而今夜,也同样是这女娃第一次离开那灰雾地带,再次见到大乾仙朝的日子。
“本家,咱们堂妹好像没有在骂你。”
黄铜油灯摇头晃脑的道:“它似乎喊的是哥哥,不是蝈蝈,只不过口齿不清,听着感觉像是在骂人而已。”
陈黄皮的堂妹,自然也就是黄铜油灯的堂妹,也同样是索命鬼的堂妹。
毕竟,这三个东西早就已经是情同手足的关系了。
而陈黄皮听着黄铜油灯这话。
他顿时感觉浑身的鸡皮疙瘩都起来了。
“我如今又没化作那叛徒的样子,它却喊我哥哥,这,这……”
陈黄皮这这这,说不出一句完整的话。
他忽然有种奇怪的感觉。
说话的语气都不由自主的变得温柔了许多:“小陈陈啊,跟我说,黄皮哥哥!”
小陈陈就是给这女娃起的小名。
此刻,小陈陈就懵懵懂懂的喊着:“黄……屁蝈……哥……”
“不对,是黄皮哥哥。”
“黄蝈蝈。”
“你刚刚不是会喊哥么,算了,你就喊我哥哥。”
“蝈哥。”
“哥哥。”
“哥哥。”
“噫!!!!”
陈黄皮面色涨红,激动的道:“黄二,你听到了么,小陈陈很通人性,它喊我哥哥哎。”
而他如此激动。
手中拍皮球的动作却越来越快。
那丹丸之中的小陈陈,却非但不觉得不适,反而笑的更加憨态可掬。
仿佛在它看来。
这是哥哥在跟自己玩游戏。
黄铜油灯不屑的道:“本家,看把你激动的,不就是喊了你一声哥么,我也能喊你哥啊,怎么不见你这样对我,你这就是双标。”
“黄二哥哥……”
“哎!!!!!”
黄铜油灯兴奋的道:“本家,小陈陈喊我的时候比你多两个字,噫!!!咱们堂妹是真通人性啊!还没出生就这么惹人喜欢,以后长大了还得了。”
索命鬼无奈的冷眼旁观。
它倒是没有这种感觉,毕竟黄泉冥族一向是血脉孕育,只有父亲一说,没有母亲的说法,而且算起来,它的那些兄弟姐妹们也和它没什么感情。

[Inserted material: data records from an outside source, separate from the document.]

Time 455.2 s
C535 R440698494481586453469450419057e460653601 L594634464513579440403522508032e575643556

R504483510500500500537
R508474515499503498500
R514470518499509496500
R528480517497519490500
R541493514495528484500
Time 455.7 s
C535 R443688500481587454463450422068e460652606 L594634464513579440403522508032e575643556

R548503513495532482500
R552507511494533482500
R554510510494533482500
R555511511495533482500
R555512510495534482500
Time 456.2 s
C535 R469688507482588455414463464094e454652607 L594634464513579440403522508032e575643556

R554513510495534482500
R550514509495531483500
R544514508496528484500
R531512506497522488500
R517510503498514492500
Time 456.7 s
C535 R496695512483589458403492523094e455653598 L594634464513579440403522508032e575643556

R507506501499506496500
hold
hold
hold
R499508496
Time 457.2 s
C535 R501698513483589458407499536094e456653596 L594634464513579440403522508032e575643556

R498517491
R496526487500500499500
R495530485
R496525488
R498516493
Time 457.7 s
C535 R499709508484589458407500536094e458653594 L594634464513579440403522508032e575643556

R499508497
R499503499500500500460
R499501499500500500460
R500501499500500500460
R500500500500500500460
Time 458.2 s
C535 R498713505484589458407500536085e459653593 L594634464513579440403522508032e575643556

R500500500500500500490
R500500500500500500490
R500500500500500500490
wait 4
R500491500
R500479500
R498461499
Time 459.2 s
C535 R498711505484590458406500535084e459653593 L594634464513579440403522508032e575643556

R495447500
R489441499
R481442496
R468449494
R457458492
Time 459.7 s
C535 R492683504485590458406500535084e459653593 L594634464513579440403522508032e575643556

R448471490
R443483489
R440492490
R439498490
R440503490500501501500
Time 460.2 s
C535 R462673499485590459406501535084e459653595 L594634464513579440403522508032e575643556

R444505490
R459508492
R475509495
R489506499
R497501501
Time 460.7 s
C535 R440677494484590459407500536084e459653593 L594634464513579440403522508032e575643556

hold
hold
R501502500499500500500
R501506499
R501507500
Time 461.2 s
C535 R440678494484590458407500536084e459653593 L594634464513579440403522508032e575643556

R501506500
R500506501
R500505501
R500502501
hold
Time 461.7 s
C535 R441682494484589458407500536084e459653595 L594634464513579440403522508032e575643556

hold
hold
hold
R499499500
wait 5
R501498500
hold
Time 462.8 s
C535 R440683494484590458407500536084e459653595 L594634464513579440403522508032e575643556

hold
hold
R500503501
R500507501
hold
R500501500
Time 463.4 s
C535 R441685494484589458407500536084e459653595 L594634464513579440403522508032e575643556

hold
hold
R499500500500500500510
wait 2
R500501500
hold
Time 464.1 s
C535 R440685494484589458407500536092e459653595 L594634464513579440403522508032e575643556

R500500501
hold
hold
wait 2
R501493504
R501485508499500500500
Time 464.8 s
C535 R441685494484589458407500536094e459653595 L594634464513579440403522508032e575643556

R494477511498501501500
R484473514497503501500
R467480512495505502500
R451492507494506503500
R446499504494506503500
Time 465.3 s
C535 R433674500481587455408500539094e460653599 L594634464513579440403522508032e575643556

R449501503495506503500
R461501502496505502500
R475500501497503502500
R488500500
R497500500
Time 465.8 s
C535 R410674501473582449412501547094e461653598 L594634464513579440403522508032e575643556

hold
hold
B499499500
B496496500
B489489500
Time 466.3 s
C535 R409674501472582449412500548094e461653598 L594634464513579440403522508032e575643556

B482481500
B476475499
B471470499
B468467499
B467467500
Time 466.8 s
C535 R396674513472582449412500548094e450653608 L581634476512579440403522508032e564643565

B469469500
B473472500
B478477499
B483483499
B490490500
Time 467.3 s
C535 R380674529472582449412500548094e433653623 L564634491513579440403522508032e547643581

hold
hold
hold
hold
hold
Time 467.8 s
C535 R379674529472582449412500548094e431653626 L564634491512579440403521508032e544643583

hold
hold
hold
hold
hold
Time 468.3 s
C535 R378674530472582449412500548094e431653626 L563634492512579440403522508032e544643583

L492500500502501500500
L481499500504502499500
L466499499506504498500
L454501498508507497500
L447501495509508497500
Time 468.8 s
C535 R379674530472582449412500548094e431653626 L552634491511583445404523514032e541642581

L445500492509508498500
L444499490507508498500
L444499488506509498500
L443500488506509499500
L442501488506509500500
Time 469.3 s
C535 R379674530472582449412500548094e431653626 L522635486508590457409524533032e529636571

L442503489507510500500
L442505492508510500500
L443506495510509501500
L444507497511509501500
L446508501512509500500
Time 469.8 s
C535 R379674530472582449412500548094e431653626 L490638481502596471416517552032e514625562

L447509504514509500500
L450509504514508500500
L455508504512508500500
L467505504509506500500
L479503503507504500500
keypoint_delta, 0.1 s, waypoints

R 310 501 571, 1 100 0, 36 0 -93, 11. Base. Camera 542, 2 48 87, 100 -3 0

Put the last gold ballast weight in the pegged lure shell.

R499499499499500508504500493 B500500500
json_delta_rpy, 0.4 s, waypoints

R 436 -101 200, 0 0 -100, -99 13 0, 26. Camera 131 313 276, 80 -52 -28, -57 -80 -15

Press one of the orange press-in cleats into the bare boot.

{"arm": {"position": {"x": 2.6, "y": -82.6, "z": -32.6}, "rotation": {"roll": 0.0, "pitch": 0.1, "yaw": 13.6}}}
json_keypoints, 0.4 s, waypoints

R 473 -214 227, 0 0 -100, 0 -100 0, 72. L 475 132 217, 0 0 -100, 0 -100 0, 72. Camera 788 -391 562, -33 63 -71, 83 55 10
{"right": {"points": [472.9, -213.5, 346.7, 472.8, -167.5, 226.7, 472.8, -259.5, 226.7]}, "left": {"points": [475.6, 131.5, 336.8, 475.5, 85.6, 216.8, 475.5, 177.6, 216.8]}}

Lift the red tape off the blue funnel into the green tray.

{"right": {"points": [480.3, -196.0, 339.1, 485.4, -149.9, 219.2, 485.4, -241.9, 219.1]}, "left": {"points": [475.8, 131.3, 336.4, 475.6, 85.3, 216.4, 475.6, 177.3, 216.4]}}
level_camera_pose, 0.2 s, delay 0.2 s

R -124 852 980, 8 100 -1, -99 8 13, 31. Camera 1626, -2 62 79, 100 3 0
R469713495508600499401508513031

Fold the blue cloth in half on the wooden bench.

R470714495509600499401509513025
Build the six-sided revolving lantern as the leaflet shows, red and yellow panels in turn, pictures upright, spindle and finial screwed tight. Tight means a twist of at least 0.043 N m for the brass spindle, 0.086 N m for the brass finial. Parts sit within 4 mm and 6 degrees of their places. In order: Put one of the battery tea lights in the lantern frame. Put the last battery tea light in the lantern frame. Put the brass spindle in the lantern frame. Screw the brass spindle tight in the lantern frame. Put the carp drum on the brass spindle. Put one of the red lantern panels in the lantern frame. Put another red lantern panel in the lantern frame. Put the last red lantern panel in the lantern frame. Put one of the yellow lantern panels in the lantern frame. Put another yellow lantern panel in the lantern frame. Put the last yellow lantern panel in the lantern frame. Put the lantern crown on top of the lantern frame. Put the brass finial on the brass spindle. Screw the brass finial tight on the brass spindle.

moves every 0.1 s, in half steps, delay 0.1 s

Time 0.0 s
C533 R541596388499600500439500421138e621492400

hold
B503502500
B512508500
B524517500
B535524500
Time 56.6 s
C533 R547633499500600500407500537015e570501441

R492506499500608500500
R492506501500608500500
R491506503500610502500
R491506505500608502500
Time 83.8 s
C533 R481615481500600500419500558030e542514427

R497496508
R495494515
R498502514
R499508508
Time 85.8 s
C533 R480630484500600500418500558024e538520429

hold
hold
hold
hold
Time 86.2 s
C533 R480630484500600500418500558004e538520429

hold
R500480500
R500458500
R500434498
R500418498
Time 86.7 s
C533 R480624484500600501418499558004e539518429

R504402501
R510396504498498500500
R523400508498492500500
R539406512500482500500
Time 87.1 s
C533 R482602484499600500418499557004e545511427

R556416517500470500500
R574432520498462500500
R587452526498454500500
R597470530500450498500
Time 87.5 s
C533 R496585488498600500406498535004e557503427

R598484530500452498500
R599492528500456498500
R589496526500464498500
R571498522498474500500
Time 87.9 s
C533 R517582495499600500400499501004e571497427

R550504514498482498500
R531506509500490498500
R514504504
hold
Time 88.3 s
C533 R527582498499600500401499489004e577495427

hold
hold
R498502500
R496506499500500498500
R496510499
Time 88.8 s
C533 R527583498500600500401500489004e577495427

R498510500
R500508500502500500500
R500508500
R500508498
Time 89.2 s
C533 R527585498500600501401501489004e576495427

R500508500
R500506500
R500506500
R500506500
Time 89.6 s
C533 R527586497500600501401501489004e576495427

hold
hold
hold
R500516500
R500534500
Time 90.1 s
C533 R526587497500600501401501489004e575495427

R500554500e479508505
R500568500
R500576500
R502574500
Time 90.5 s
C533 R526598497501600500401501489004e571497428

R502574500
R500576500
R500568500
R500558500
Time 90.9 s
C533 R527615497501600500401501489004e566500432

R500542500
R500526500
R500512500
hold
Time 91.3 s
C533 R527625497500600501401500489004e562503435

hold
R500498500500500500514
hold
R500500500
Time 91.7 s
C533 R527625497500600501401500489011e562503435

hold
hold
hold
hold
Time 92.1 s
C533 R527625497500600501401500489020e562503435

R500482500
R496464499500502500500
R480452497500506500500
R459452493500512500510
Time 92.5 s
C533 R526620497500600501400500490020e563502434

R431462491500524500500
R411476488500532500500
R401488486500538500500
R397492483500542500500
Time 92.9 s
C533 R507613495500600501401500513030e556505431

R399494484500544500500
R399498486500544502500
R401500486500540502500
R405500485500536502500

也就是契主和黄二长年累月的和观主生活在一起,没有过妹妹一说,如今冷不丁的多了个妹妹,就乐的找不着北,像是凡人一样。
冷不丁的看到那小陈陈在盯着自己。
索命鬼不冷不淡的瞥了它一眼。
那小陈陈却不害怕索命鬼的狰狞模样,反而睁着一双黑白分明的大眼睛,咬着手指头,一副好奇宝宝的样子。
这让索命鬼没来由的一股子烦躁。
而等这小陈陈又被陈黄皮和黄铜油灯围在一起逗乐的时候,索命鬼就更烦躁了。
为何不喊自己哥哥?
难道是因为自己长得每个人样?
吓着自家堂妹了不成?
这也不对啊,那黄铜油灯和契主也没好到哪去啊!
索命鬼忽然有点怀疑人生了。
而就在这时。
那小陈陈忽然哇的一声哭了。
陈黄皮心里一慌:“黄二,它怎么哭了。”
“不知道啊!”
黄铜油灯紧张的道:“是不是你拍的不够快,让它感觉不开心了,赶紧用点力啊!”
陈黄皮闻言赶紧加大了力度。
直接将这丹丸拍出了残影,把地面都砸的坑坑洼洼。
但那小陈陈哭的却更厉害了。
“契主,让我来看看。”
索命鬼赶紧制止了陈黄皮,将那小陈陈给接了过来。
说来也奇怪。
到了索命鬼手里,这小陈陈就止住了哭声,然后冲着索命鬼傻乐。
“鬼哥哥……”
这一声鬼哥哥,听的索命鬼两只血红带黑的眼睛猛地瞪大。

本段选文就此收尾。